The University of Louisville is the home to the state's latest Rhodes Scholar.
Just 32 students nationwide are chosen for academia's most coveted honor each year.
The latest recipient is a young woman from eastern Kentucky who says she nearly didn't make it to college at all.
"Growing up in Rush grounded me in a lot of ways," said Monica Marks, Rhodes Scholar.
23-year-old Marks calls Rush, Kentucky, population 1000, home.
But right now, she calls Istanbul, Turkey home where she's studying on a Fulbright Scholarship.
And soon she'll call Oxford University in England home as a Rhodes Scholar. But she didn't always know that was possible.
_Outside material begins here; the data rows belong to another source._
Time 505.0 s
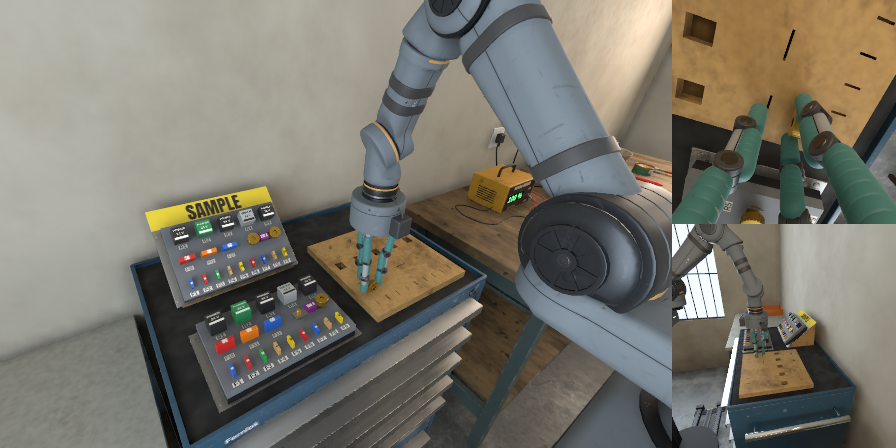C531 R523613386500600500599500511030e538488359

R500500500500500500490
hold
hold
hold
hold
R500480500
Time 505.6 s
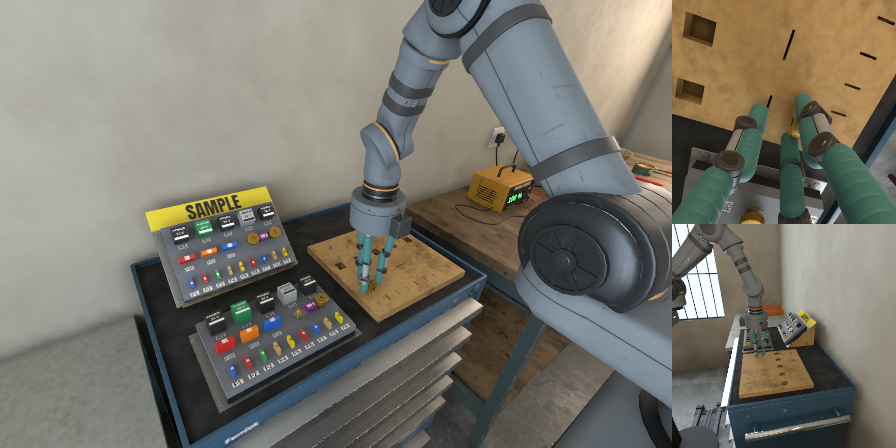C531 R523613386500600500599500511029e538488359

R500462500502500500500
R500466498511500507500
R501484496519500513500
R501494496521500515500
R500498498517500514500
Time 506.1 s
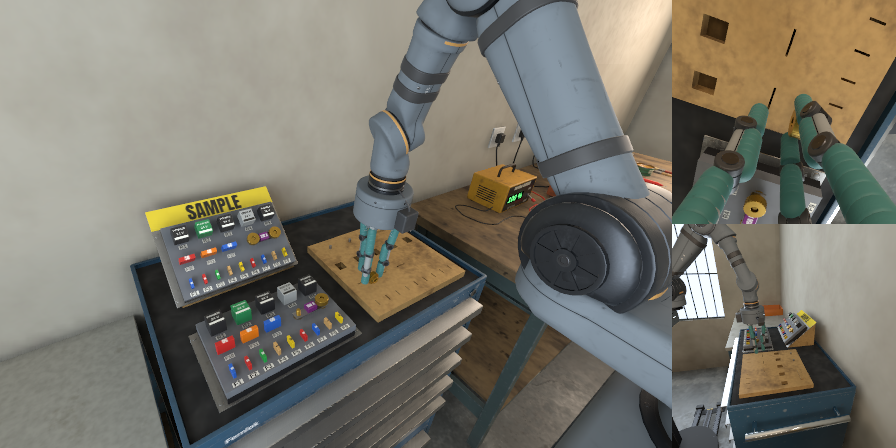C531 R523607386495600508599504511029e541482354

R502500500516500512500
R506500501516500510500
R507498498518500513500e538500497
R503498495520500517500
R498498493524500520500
"The conversation was never about where you were going to college, as it was with many of my peers. It was if college was even a possibility," said Marks.
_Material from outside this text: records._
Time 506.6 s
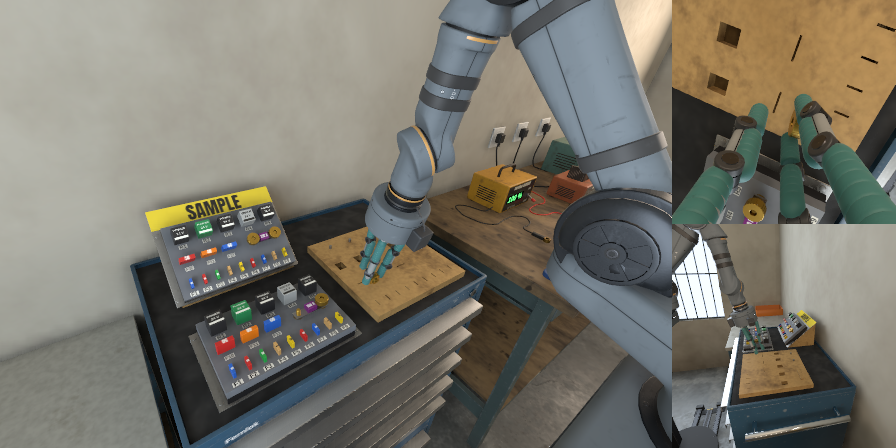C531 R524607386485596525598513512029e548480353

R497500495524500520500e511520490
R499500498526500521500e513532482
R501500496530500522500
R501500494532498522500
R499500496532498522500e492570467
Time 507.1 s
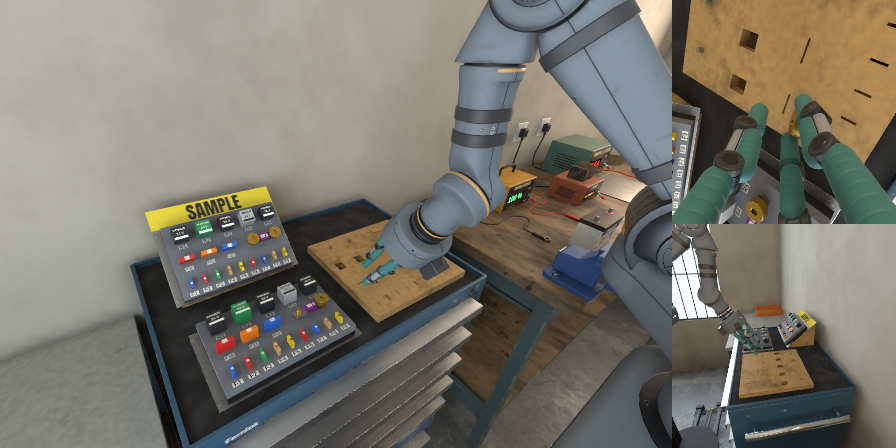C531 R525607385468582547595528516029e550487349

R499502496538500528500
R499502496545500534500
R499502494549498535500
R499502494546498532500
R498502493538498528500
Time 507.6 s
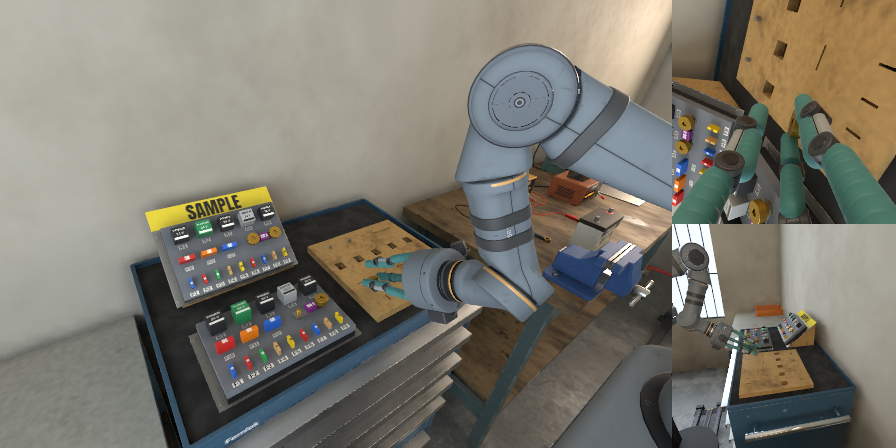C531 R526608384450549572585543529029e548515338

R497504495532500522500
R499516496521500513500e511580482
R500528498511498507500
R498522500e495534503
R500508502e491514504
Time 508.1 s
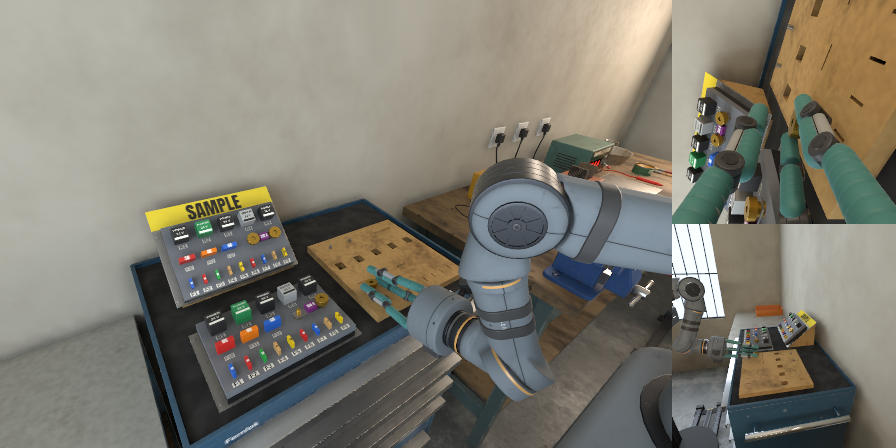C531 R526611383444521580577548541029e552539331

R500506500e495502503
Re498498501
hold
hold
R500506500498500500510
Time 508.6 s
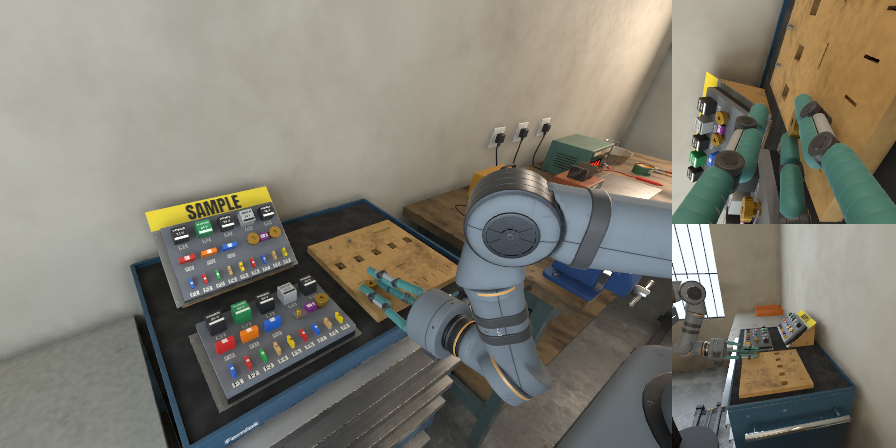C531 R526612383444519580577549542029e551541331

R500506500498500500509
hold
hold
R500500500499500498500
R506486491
“The hills of eastern Kentucky are beautiful, but they often have a way of trapping their residents. And getting beyond that was never an assumption."
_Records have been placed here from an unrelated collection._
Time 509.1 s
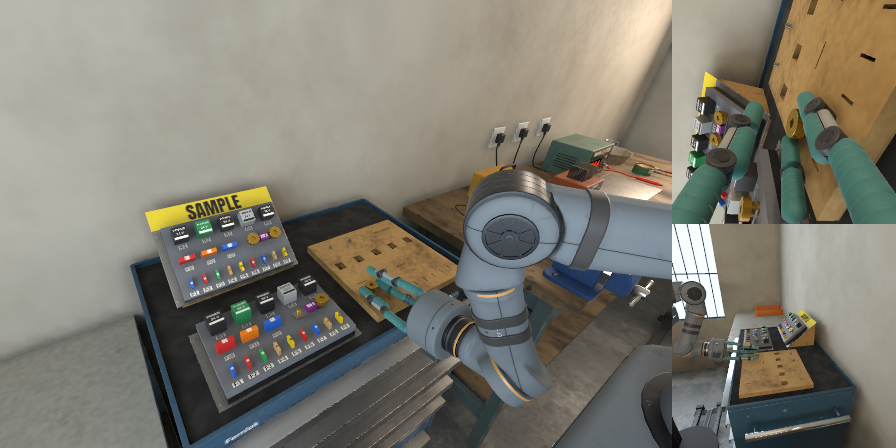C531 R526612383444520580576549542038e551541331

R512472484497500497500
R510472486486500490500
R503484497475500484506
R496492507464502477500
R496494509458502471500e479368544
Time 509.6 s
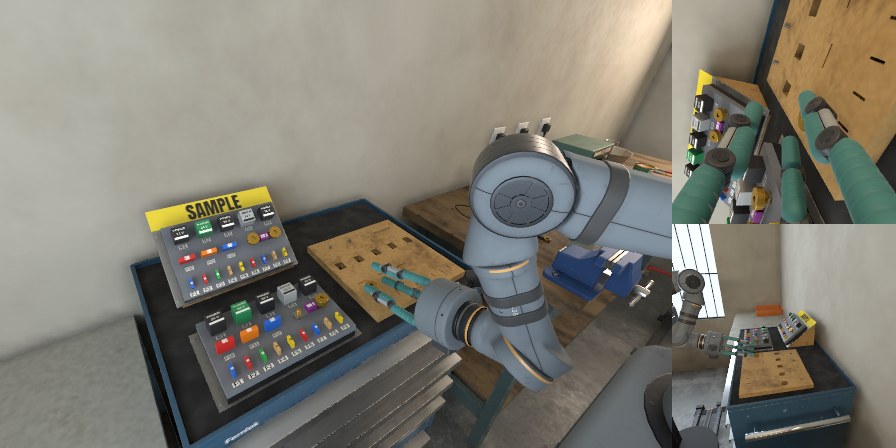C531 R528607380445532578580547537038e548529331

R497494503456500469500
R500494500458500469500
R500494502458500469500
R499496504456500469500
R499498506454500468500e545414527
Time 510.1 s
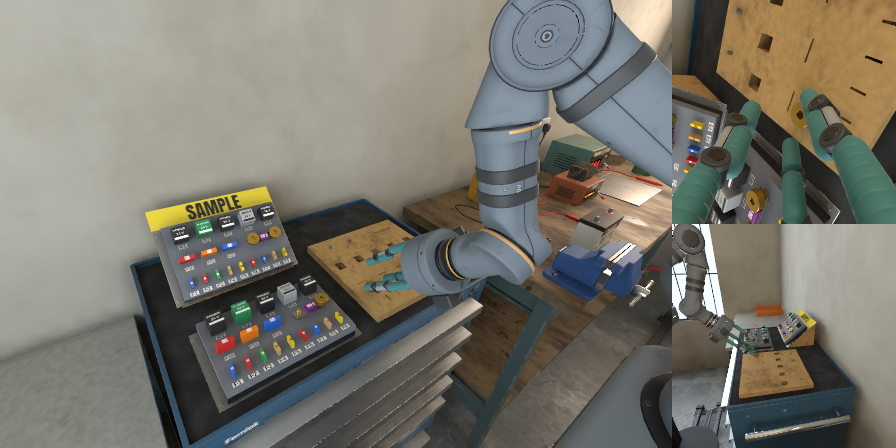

Her hometown, in Carter County, had no public library. Her parents never graduated high school and her father worked as a janitor and she was raised a Jehovah’s Witness.
"Really whenever you want to go to college, especially if you want to pursue a long educational track, that's highly discouraged and you'll find yourself shunned by many members of that community if you pursue that course, as I did," she said.
But she had a passion for learning, you can see it in her eyes when she describes her current research track in Turkey.
At 18, she chose to attend the University of Louisville because she simply couldn't afford to go to any of the other schools she was accepted to but she says it may have been the best decision of her life.
“It's a great message to young people across this state," said UofL President Dr. James Ramsey, “Don't let anybody tell you that you can't do it, you can do it.”
And Monica is proof.
Monica will begin her master's program at Oxford in September of next year. She plans to continue her studies of Islamic society and law.